Black Petals Issue #83 Spring, 2018

Mars-News, Views and Commentary
Door #2-Fiction by Roy Dorman
Inmate's Asylum-Fiction by Mark Joseph Kevlock
Nature Verses Nurture-Fiction by Donna J. W. Munro
Strange Music Follows Her Everywhere-Fiction by Hillary Lyon
Surviving Montezuma, Conclusion-Serialized Fiction by Kenneth James Crist
Corpse Grinder-Poem by Alexis Child
El Cuero-Four Poems by Richard Stevenson




By A.M. Stickel, Editor





My original editorial intent for BP #83 was to review Astronaut Scott Kelly’s out-of-this-world book, ENDURANCE (A YEAR IN SPACE. A LIFETIME OF DISCOVERY). His is one of those weighty tomes one thinks they’ll never get through, complete with pictures, both black- and-white and color, as well as an extensive index. At nearly 400 pages, there’s a lot of ground to cover.

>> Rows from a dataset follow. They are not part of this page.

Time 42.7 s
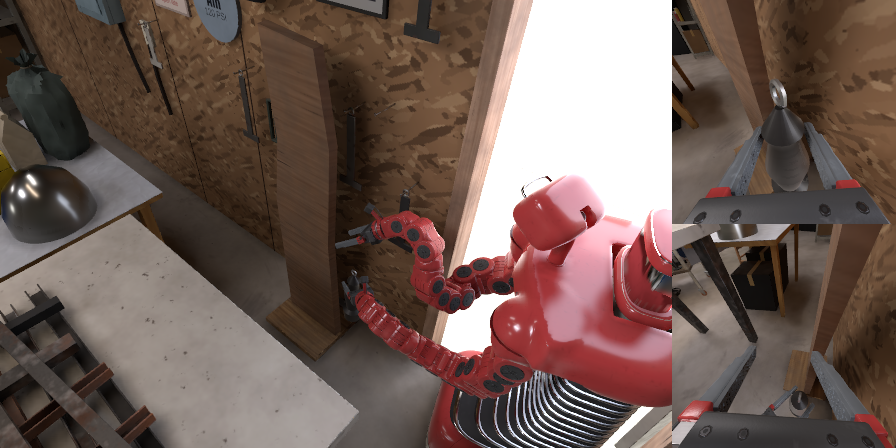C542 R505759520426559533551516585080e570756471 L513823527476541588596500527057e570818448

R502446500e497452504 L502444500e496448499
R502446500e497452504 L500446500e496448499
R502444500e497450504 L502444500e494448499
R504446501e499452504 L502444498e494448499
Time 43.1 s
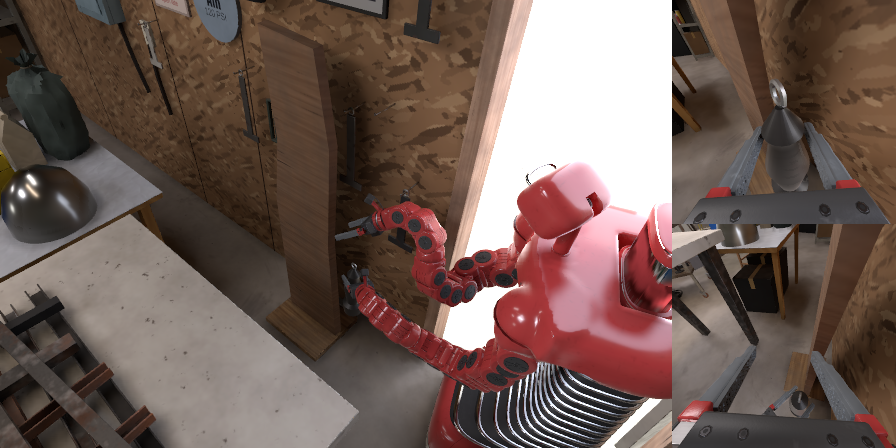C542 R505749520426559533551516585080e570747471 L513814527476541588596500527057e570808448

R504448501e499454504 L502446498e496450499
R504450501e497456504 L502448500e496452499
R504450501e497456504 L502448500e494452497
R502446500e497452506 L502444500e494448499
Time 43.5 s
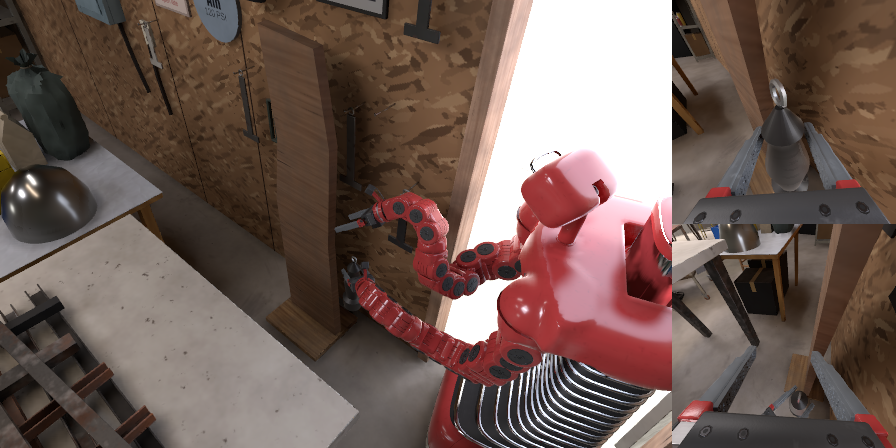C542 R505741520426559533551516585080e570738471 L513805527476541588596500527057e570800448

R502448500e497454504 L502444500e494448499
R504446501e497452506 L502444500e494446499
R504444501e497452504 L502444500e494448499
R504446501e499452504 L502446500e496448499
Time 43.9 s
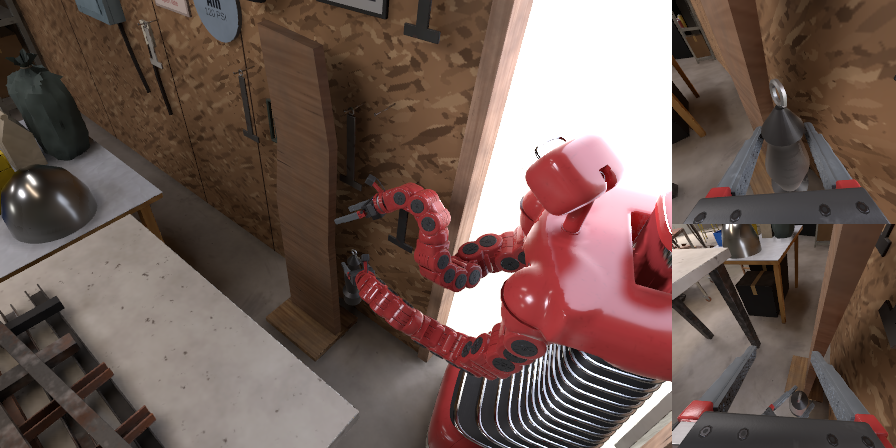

I hit the “pause” on the woes of aging long enough to read Kelly’s autobiography, almost without pause. But how could I possibly do justice to something so awesome?

National Public Radio (NPR) featured an interview of this author, which led me to request a gift copy in hard cover from Someone Special, who also read it. While female characters (like Kelly’s two daughters) are not neglected in ENDURANCE, it’s most definitely a “guy” thing. Originally, the main draw for me was the study of Kelly and his identical twin, and how space travel created at least temporary differences between the two. And, like many others, I was too interested in essential life support elements involving hygiene in a weightless environment.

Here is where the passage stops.